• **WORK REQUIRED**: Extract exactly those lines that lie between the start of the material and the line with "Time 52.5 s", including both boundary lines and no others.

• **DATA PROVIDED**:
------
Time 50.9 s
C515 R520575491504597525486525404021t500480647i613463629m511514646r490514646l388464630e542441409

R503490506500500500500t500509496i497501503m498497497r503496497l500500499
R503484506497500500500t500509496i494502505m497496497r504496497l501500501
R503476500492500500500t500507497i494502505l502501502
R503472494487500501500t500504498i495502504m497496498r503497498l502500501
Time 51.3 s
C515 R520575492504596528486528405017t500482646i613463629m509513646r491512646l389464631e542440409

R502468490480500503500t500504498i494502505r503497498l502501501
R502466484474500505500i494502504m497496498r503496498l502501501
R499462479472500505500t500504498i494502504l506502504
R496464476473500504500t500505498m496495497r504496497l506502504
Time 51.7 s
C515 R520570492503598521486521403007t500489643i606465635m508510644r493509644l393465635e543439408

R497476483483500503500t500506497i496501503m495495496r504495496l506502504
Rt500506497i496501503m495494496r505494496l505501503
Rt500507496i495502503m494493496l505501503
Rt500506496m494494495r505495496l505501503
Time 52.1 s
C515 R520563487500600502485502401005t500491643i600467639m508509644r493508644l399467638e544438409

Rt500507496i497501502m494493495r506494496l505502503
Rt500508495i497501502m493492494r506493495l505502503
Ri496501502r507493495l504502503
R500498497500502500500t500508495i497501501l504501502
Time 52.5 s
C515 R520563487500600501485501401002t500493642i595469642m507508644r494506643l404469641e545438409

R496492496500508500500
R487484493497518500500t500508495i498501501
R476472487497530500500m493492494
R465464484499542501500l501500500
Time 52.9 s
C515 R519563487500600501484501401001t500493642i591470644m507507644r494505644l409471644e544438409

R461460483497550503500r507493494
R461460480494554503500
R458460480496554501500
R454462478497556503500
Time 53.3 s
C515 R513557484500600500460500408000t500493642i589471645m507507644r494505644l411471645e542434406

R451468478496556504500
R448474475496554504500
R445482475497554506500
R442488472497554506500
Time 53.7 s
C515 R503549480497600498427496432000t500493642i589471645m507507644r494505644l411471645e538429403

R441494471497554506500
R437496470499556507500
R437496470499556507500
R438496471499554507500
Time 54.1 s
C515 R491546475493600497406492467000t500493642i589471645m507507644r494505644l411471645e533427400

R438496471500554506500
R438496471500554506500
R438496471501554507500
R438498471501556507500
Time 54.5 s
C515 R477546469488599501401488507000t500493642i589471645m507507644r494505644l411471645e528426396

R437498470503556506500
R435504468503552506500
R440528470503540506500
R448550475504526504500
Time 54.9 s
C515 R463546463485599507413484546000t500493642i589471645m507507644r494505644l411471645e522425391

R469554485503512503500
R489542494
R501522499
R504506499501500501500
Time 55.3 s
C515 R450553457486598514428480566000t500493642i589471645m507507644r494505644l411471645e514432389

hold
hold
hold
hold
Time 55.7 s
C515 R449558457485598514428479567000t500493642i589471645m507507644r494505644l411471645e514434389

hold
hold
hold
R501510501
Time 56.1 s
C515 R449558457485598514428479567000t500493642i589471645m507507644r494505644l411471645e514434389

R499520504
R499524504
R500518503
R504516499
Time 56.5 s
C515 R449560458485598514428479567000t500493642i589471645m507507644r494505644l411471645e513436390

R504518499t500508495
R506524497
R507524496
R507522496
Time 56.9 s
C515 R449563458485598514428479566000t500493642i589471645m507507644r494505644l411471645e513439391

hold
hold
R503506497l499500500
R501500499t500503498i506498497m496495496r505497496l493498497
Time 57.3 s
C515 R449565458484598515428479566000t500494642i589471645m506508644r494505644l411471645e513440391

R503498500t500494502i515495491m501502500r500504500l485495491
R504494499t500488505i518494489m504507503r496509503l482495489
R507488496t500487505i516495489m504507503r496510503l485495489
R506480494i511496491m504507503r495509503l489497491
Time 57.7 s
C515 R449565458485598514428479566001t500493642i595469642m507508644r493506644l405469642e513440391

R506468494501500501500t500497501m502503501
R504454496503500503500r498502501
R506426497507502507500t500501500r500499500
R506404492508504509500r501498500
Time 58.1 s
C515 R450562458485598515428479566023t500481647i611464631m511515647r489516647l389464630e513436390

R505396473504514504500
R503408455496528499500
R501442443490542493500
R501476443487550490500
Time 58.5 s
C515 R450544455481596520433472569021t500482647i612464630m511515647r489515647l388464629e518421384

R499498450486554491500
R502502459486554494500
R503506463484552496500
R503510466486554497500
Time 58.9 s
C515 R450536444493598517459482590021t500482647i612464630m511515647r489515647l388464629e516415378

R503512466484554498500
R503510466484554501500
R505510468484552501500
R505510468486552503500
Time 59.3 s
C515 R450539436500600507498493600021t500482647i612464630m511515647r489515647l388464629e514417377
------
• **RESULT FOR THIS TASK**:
Time 50.9 s
C515 R520575491504597525486525404021t500480647i613463629m511514646r490514646l388464630e542441409

R503490506500500500500t500509496i497501503m498497497r503496497l500500499
R503484506497500500500t500509496i494502505m497496497r504496497l501500501
R503476500492500500500t500507497i494502505l502501502
R503472494487500501500t500504498i495502504m497496498r503497498l502500501
Time 51.3 s
C515 R520575492504596528486528405017t500482646i613463629m509513646r491512646l389464631e542440409

R502468490480500503500t500504498i494502505r503497498l502501501
R502466484474500505500i494502504m497496498r503496498l502501501
R499462479472500505500t500504498i494502504l506502504
R496464476473500504500t500505498m496495497r504496497l506502504
Time 51.7 s
C515 R520570492503598521486521403007t500489643i606465635m508510644r493509644l393465635e543439408

R497476483483500503500t500506497i496501503m495495496r504495496l506502504
Rt500506497i496501503m495494496r505494496l505501503
Rt500507496i495502503m494493496l505501503
Rt500506496m494494495r505495496l505501503
Time 52.1 s
C515 R520563487500600502485502401005t500491643i600467639m508509644r493508644l399467638e544438409

Rt500507496i497501502m494493495r506494496l505502503
Rt500508495i497501502m493492494r506493495l505502503
Ri496501502r507493495l504502503
R500498497500502500500t500508495i497501501l504501502
Time 52.5 s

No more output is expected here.